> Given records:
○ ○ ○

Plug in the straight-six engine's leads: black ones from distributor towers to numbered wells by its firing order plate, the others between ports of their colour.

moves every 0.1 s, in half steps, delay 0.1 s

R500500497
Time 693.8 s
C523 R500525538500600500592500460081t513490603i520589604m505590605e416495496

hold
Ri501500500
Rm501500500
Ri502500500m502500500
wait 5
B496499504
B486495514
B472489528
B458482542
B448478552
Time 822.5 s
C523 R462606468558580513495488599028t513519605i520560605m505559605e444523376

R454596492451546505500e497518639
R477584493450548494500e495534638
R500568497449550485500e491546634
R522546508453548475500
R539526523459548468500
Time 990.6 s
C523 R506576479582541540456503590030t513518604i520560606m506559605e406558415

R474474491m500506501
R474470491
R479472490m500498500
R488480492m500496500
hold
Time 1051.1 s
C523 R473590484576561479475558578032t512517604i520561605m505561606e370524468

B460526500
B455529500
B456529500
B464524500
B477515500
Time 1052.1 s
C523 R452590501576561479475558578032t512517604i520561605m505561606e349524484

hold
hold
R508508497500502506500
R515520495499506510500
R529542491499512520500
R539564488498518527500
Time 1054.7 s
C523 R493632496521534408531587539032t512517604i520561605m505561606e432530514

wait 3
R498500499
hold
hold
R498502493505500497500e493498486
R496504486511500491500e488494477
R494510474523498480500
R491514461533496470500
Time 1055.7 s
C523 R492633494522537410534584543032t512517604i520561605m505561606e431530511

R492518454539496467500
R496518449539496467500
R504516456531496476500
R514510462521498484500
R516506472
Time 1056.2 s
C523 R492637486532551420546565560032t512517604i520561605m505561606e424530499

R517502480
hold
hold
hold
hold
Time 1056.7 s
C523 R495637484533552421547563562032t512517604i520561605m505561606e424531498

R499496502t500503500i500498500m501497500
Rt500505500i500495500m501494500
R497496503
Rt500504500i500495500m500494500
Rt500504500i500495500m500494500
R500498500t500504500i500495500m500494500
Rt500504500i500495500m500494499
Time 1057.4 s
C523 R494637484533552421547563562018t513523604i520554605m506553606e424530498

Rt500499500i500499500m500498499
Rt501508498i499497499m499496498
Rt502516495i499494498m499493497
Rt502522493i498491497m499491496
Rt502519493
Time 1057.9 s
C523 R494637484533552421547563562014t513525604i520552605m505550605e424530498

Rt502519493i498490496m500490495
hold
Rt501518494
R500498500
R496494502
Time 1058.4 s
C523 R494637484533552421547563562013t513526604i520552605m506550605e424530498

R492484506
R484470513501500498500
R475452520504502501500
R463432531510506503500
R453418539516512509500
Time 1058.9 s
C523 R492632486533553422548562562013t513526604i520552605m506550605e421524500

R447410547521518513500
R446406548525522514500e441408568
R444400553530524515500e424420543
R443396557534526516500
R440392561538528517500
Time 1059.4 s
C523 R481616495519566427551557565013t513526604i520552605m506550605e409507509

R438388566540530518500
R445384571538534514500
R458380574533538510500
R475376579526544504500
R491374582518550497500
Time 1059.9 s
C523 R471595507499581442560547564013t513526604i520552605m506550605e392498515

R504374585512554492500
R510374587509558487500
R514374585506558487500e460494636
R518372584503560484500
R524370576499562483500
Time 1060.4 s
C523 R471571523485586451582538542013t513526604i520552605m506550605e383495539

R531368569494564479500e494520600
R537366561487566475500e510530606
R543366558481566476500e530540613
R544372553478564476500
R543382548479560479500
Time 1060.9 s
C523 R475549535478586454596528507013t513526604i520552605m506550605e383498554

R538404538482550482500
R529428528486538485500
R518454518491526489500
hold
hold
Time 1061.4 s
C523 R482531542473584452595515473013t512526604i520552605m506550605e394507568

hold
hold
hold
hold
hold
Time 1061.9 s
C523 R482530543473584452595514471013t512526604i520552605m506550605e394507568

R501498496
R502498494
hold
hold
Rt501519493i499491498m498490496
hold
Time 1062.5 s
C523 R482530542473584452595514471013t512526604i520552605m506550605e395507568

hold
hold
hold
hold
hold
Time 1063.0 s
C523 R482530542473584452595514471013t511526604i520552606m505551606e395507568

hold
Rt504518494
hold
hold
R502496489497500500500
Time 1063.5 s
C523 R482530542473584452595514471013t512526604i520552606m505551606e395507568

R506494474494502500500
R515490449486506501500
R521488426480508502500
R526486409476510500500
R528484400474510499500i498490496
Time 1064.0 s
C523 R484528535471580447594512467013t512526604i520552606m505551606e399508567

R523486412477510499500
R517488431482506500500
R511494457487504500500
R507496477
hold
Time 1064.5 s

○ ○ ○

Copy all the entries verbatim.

Plug in the straight-six engine's leads: black ones from distributor towers to numbered wells by its firing order plate, the others between ports of their colour.

moves every 0.1 s, in half steps, delay 0.1 s

R500500497
Time 693.8 s
C523 R500525538500600500592500460081t513490603i520589604m505590605e416495496

hold
Ri501500500
Rm501500500
Ri502500500m502500500
wait 5
B496499504
B486495514
B472489528
B458482542
B448478552
Time 822.5 s
C523 R462606468558580513495488599028t513519605i520560605m505559605e444523376

R454596492451546505500e497518639
R477584493450548494500e495534638
R500568497449550485500e491546634
R522546508453548475500
R539526523459548468500
Time 990.6 s
C523 R506576479582541540456503590030t513518604i520560606m506559605e406558415

R474474491m500506501
R474470491
R479472490m500498500
R488480492m500496500
hold
Time 1051.1 s
C523 R473590484576561479475558578032t512517604i520561605m505561606e370524468

B460526500
B455529500
B456529500
B464524500
B477515500
Time 1052.1 s
C523 R452590501576561479475558578032t512517604i520561605m505561606e349524484

hold
hold
R508508497500502506500
R515520495499506510500
R529542491499512520500
R539564488498518527500
Time 1054.7 s
C523 R493632496521534408531587539032t512517604i520561605m505561606e432530514

wait 3
R498500499
hold
hold
R498502493505500497500e493498486
R496504486511500491500e488494477
R494510474523498480500
R491514461533496470500
Time 1055.7 s
C523 R492633494522537410534584543032t512517604i520561605m505561606e431530511

R492518454539496467500
R496518449539496467500
R504516456531496476500
R514510462521498484500
R516506472
Time 1056.2 s
C523 R492637486532551420546565560032t512517604i520561605m505561606e424530499

R517502480
hold
hold
hold
hold
Time 1056.7 s
C523 R495637484533552421547563562032t512517604i520561605m505561606e424531498

R499496502t500503500i500498500m501497500
Rt500505500i500495500m501494500
R497496503
Rt500504500i500495500m500494500
Rt500504500i500495500m500494500
R500498500t500504500i500495500m500494500
Rt500504500i500495500m500494499
Time 1057.4 s
C523 R494637484533552421547563562018t513523604i520554605m506553606e424530498

Rt500499500i500499500m500498499
Rt501508498i499497499m499496498
Rt502516495i499494498m499493497
Rt502522493i498491497m499491496
Rt502519493
Time 1057.9 s
C523 R494637484533552421547563562014t513525604i520552605m505550605e424530498

Rt502519493i498490496m500490495
hold
Rt501518494
R500498500
R496494502
Time 1058.4 s
C523 R494637484533552421547563562013t513526604i520552605m506550605e424530498

R492484506
R484470513501500498500
R475452520504502501500
R463432531510506503500
R453418539516512509500
Time 1058.9 s
C523 R492632486533553422548562562013t513526604i520552605m506550605e421524500

R447410547521518513500
R446406548525522514500e441408568
R444400553530524515500e424420543
R443396557534526516500
R440392561538528517500
Time 1059.4 s
C523 R481616495519566427551557565013t513526604i520552605m506550605e409507509

R438388566540530518500
R445384571538534514500
R458380574533538510500
R475376579526544504500
R491374582518550497500
Time 1059.9 s
C523 R471595507499581442560547564013t513526604i520552605m506550605e392498515

R504374585512554492500
R510374587509558487500
R514374585506558487500e460494636
R518372584503560484500
R524370576499562483500
Time 1060.4 s
C523 R471571523485586451582538542013t513526604i520552605m506550605e383495539

R531368569494564479500e494520600
R537366561487566475500e510530606
R543366558481566476500e530540613
R544372553478564476500
R543382548479560479500
Time 1060.9 s
C523 R475549535478586454596528507013t513526604i520552605m506550605e383498554

R538404538482550482500
R529428528486538485500
R518454518491526489500
hold
hold
Time 1061.4 s
C523 R482531542473584452595515473013t512526604i520552605m506550605e394507568

hold
hold
hold
hold
hold
Time 1061.9 s
C523 R482530543473584452595514471013t512526604i520552605m506550605e394507568

R501498496
R502498494
hold
hold
Rt501519493i499491498m498490496
hold
Time 1062.5 s
C523 R482530542473584452595514471013t512526604i520552605m506550605e395507568

hold
hold
hold
hold
hold
Time 1063.0 s
C523 R482530542473584452595514471013t511526604i520552606m505551606e395507568

hold
Rt504518494
hold
hold
R502496489497500500500
Time 1063.5 s
C523 R482530542473584452595514471013t512526604i520552606m505551606e395507568

R506494474494502500500
R515490449486506501500
R521488426480508502500
R526486409476510500500
R528484400474510499500i498490496
Time 1064.0 s
C523 R484528535471580447594512467013t512526604i520552606m505551606e399508567

R523486412477510499500
R517488431482506500500
R511494457487504500500
R507496477
hold
Time 1064.5 s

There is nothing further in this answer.